Astronomy: Man Bites Dog; Planet heats its star

Observing a sunlike star 90 light-years from Earth, astronomers have found evidence of an extraordinary role reversal. Whereas a star usually heats a planet, a closely orbiting planet appears to be, in this case, heating its star.

ROLE REVERSAL. Illustration shows how a closely orbiting planet might heat its star. S. Erno

Observations suggest that once every 3.09 days, as it whips around a star called HD 179949, the planet generates a hot spot in the star’s atmosphere. Evgenya Shkolnik of the University of British Columbia in Vancouver and her colleagues announced the finding last week at a meeting of the American Astronomical Society in Atlanta.

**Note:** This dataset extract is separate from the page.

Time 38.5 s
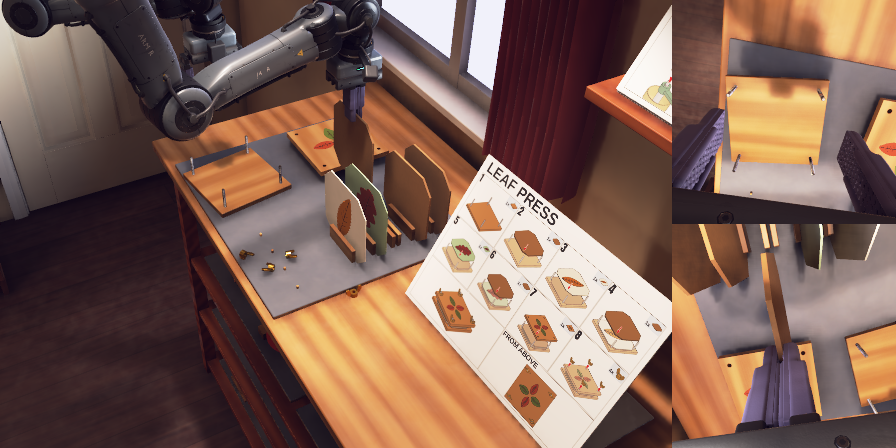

The hot spot, she says, probably results from a magnetic interaction between the planet and the star. If that’s correct, the findings would constitute the first evidence that a planet beyond the solar system possesses a magnetic field. The presence of a magnetic field, in turn, could provide new information on how and where such planets form.

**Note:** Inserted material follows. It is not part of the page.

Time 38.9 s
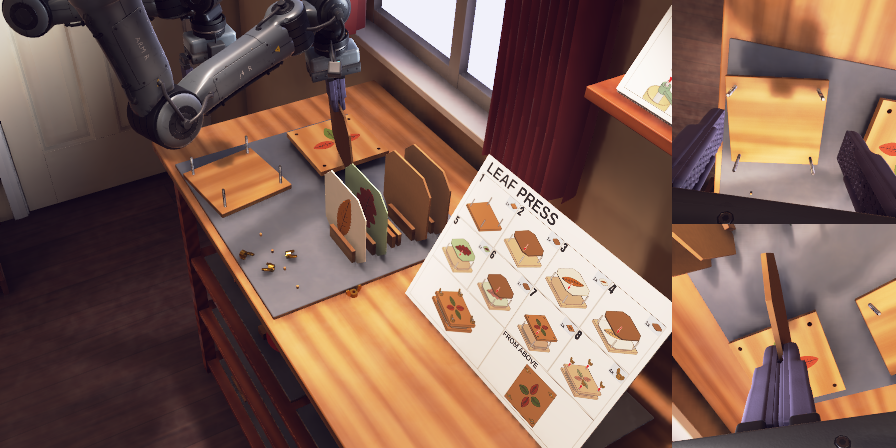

Spectra of the star taken by another team 4 years ago revealed that an unseen planet, nearly as massive as Jupiter, was tugging on the star from a distance just one-ninth that at which Mercury orbits our sun. Such tightly orbiting planets, nicknamed hot Jupiters, account for about 20 percent of the nearly 120 extrasolar planets identified so far (SN: 10/25/03, p. 270: Available to subscribers at Extrasolar planet gets heavier).

Theorists had predicted that hot Jupiters might heat their stars, either through a gravitational or a magnetic influence. But until now, there had been no data to support that notion.

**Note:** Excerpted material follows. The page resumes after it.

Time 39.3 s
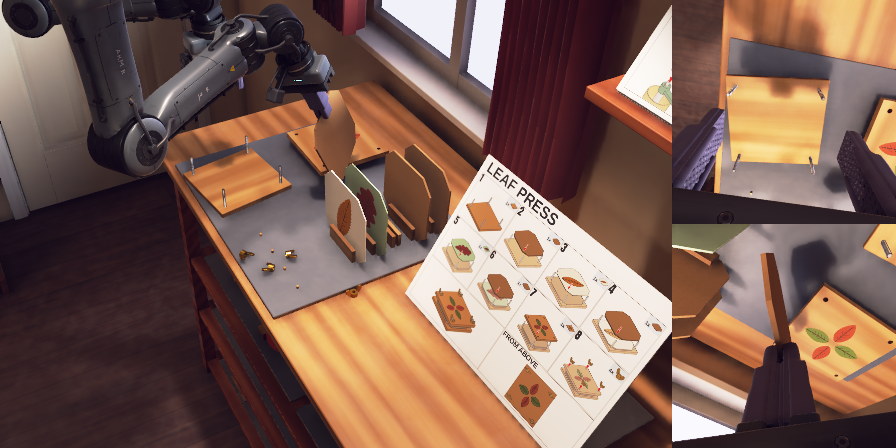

To look for evidence of the planet’s effect on HD 179949, Shkolnik’s team used the Canada-France-Hawaii Telescope on Hawaii’s Mauna Kea to record ultraviolet light emitted by calcium ions in the star’s chromosphere, a thin layer of gas just above its visible surface. Magnetic storms on sunlike stars such as HD 179949 are known to generate hot spots, which stand out in the ultraviolet light.

The team found a hot spot that was a few percent brighter, on average, than would be expected if the star alone had generated it. Moreover, the observations, taken over more than a year, reveal that the hot spot moves in sync with the planet. The team also found that whenever the planet, according to its calculated orbit, was on the far side of the star, calcium emissions were lowest.

Taken together, this evidence points to a magnetic force exerted by the planet as the most plausible explanation for HD 179949’s hot spot, says Shkolnik. According to one model, the planet’s magnetic field combines with that of the star, increasing magnetic-storm activity and heating a small part of the star’s upper atmosphere.

To generate a magnetic field, a planet must have a liquid metallic core and a rapid rate of rotation. “We don’t know anything about the internal structure of [extrasolar planets], and this could give us some new constraints” on their composition, she says.

Sara Seager of the Carnegie Institution of Washington (D.C.) calls the findings “very exciting and intriguing” but says that she would like proof that the star doesn’t happen to rotate at the same rate that the planet orbits the star. If the star rotation does match the rate of the planet’s orbit, then the star itself, and not the planet, might generate the traveling hot spot.

Shkolnik says that several observational and theoretical arguments indicate that the star rotates more slowly.